Therapist Interpretation: The man seems trustworthy, kind spoken, good grammar, but he's not. A representation of all the people that I think I should be able to trust? Information that I won't give or can't... protective instinct.

It all makes sense, but I don't have to like it. I also didn't like telling her about the nightmares. It just doesn't feel right to dream like this. Her suggestion was to try lucid dreaming, to think before I go to bed what I want as an outcome. For example, could the bonds turn to things like licorice? What would I want to happen to the attacker? The answer is always the same: I don't know.

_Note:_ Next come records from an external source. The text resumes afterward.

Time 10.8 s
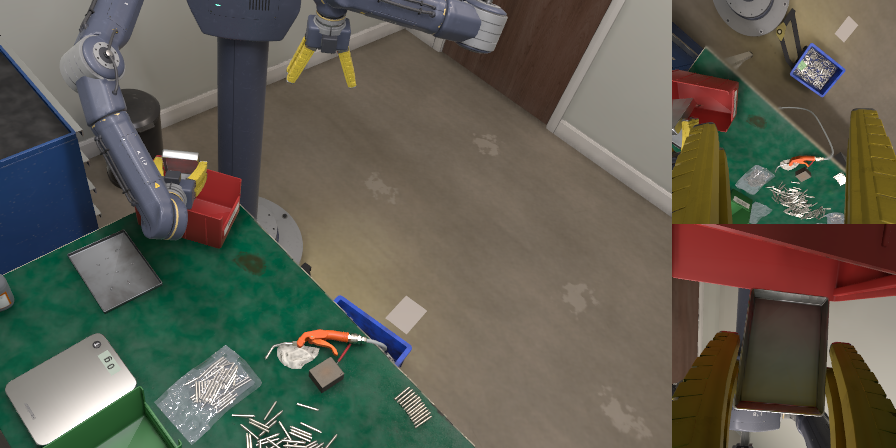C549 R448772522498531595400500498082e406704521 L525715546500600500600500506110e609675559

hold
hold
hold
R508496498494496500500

She suggested allowing myself to daydream. Really? Daydreaming? All right, my issue is that it feels silly. What's the point? To learn to think outside the box, exercise the imagination I use when I'm writing. She thinks I can manipulate, rewrite my nightmares in the same way that I edit a story.

But what would I have the man do? Melt like wax left out in the sun? Vanish like fog in the morning sun? What of the bonds? Licorice is just not my gig. Butterflies? Silly string?

Damn... it feels hopeless. As though this is going to be my life forever. I can see Doc sitting in her chair, smiling that sad grin she gets just before she says something about the fact she is my cheerleader.

Next week, she wants to help me find ways to feel grounded. Though, I think we'll probably talk more about these nightmares.

How do I feel right this moment? Same as I felt when I left her office, and I told her the truth. Edgy, urgy, shaky. There are going to be many, many more sessions like this before I am normal. That is just the way it works.